Голод и — несмотря на промозглую погоду — жажда давали о себе знать. Я шла в одна в одном направлении, надеясь, что оно мне куда — нибудь приведет и, молясь про себя, чтобы это направление оказалось правильным.
Много позже, когда мы с Шоном как — то раз открыли карту, чтобы проследить мой маршрут, Шон покачав головой, кратко заметил, что выбери я любое другое направление, от меня бы и следов не осталось… в огромном. тридцати тысячи километровом «природном заповеднике». Ну, это они, американцы, любой дикий лес называют <<заповедником>>….
Морской пехотинец, слушая мои рассказы о том, как я брела по лесу, поминутно закатывал глаза и каждый раз интересовался, почему меня не съели дикие звери или почему я не отравилась ядовитыми грибами.
В ответ я лишь пожимала плечами, говоря, что новичкам везёт.
Об этом было очень легко рассуждать потом, когда всё уже осталось в прошлом.
Но тогда…
Тогда, во время своего перехода, я пусть и не сразу, но всё же вспомнила почти все молитвы, которым меня в детстве учила бабушка.

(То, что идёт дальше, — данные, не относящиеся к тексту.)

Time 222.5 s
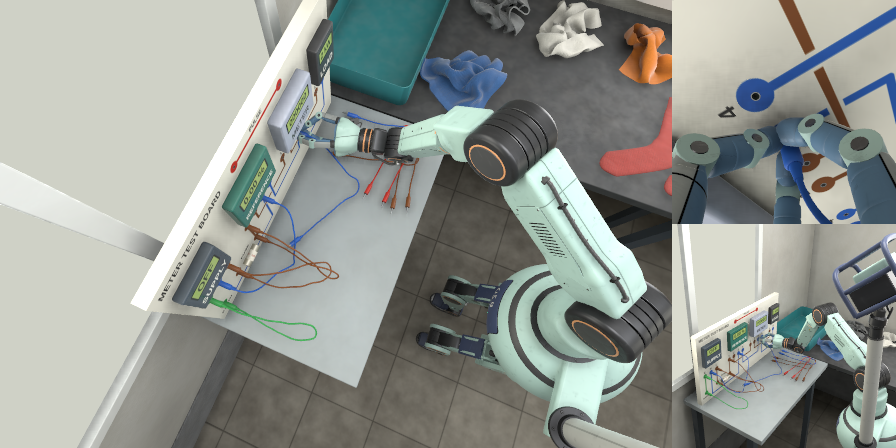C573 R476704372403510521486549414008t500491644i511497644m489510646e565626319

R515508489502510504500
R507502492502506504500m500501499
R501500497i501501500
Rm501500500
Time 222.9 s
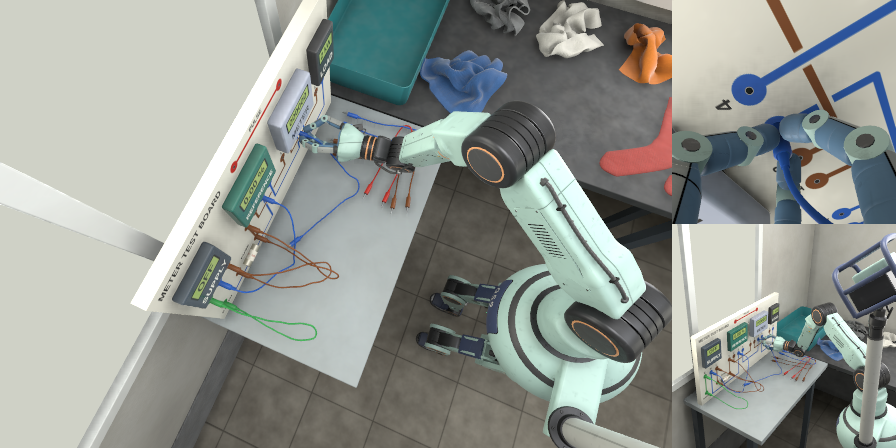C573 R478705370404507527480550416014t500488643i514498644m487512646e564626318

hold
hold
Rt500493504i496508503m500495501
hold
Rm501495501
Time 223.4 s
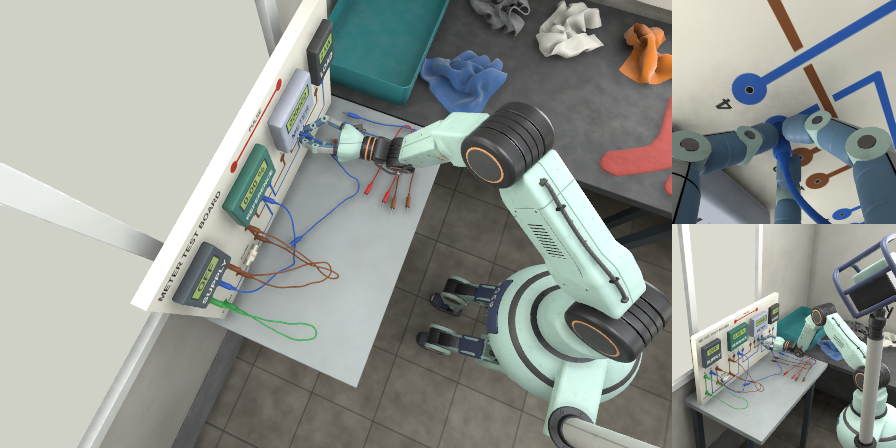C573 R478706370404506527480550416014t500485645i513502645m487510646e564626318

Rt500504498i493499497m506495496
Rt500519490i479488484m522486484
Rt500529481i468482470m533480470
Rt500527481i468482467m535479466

Много раз, глядя на утреннюю или вечернюю зарю, просила Боженьку меня пожалеть и вывести к людям…
Я обещала быть впредь очень хорошей и никогда никого не судить огульно…
Выслушать Кейна… и тут же: бороться против него и его захватчиков до последней капли крови.

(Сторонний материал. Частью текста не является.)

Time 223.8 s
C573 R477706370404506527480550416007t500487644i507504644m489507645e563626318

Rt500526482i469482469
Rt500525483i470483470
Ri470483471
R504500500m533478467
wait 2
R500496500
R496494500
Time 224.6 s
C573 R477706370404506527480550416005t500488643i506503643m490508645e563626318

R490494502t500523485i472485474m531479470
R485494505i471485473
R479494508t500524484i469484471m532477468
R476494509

Я плакала, умывалась ледяной водой из бурного ручья и брела дальше… надеясь на чудо.
Оставшись наедине с самой собой, я миллион раз прокручивала в голове разные события своей жизни: те, которые произошли со мной совсем недавно (и касались Кейна), и те, которым уже было много лет.

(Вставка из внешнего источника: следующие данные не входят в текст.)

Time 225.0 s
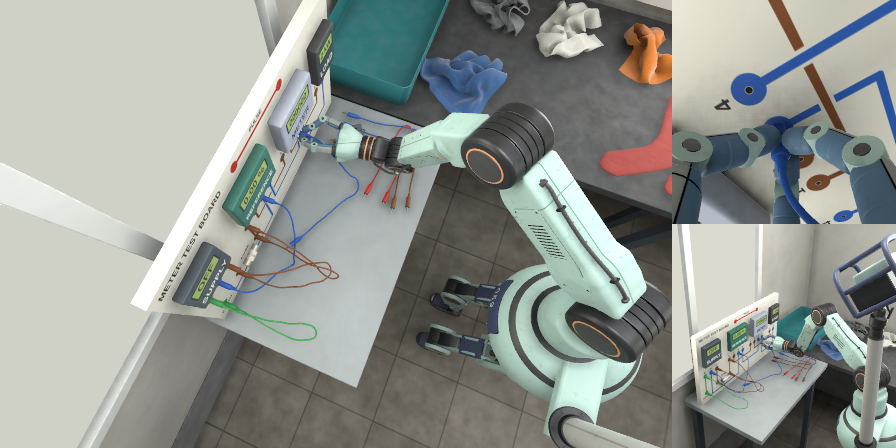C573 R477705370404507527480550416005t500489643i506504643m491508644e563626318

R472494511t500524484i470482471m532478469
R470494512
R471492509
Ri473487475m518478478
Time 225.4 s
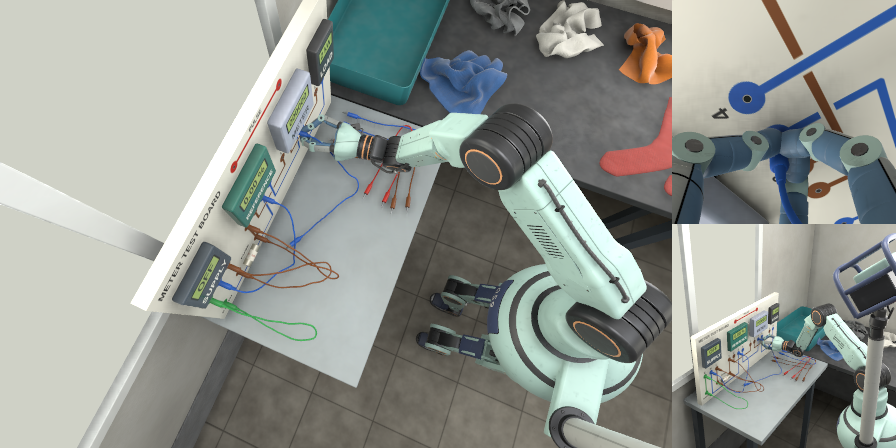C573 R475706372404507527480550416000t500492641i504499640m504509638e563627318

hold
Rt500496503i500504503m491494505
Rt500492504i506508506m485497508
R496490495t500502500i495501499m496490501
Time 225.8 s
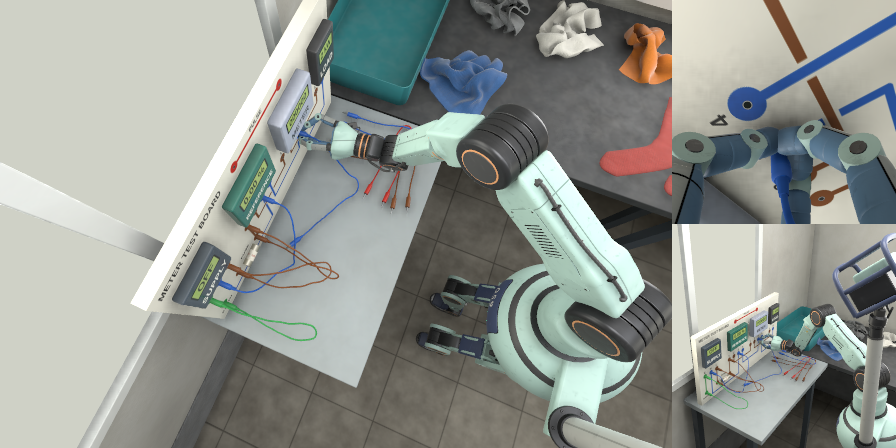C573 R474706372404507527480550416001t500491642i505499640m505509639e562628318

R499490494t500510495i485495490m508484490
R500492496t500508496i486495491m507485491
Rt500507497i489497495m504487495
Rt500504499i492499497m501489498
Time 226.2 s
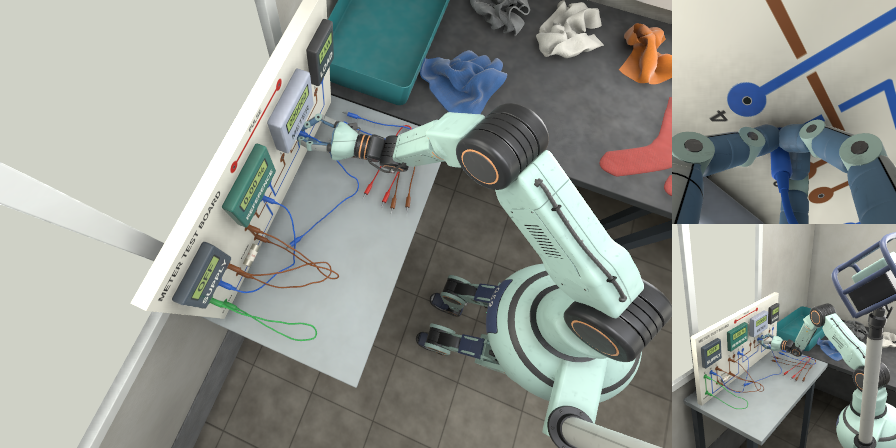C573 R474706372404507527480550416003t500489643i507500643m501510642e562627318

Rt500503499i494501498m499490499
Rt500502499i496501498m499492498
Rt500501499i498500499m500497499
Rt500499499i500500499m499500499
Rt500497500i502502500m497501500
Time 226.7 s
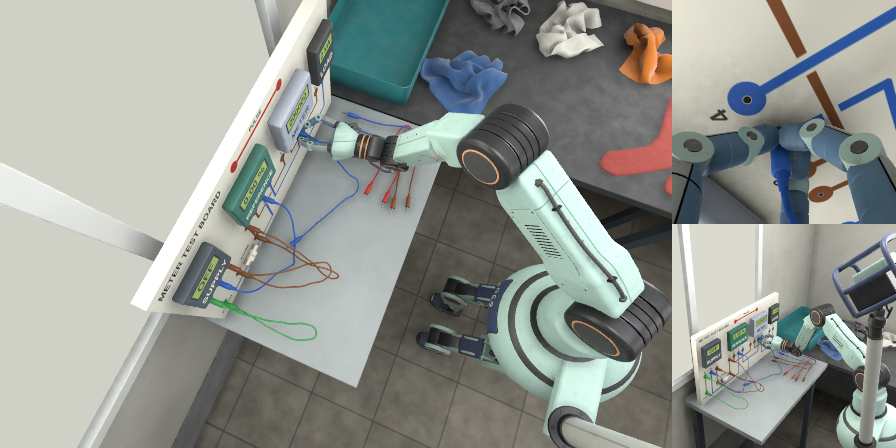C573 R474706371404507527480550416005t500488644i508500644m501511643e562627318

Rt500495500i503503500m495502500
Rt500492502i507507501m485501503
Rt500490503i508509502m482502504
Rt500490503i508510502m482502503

Я винила себя за то, что была плохой дочерью. Плохой сестрой. Плохой внучкой.
Я думала о том, что в угоду своему эгоизму, я забыла обо всём и обо всех…
Заботясь только о собственных чувствах и собственном счастье.
Я думала об Анжеле, Илье и их ещё неродившимся ребенке — это жгло меня сильнее всего.
Я чувствовала себя так, словно я заслужила всё то, что со мной произошло. В то же время, очищаясь свежим воздухом, голодом и… слезами, я всё больше хотела жить.
Жить и бороться!
Каким — то странным образом я умудрилась сплести себе из хвои что-то типа пледа или пончо… в любом случае, это помогло мне спастись от холода, хотя и весило моё изделие довольно прилично.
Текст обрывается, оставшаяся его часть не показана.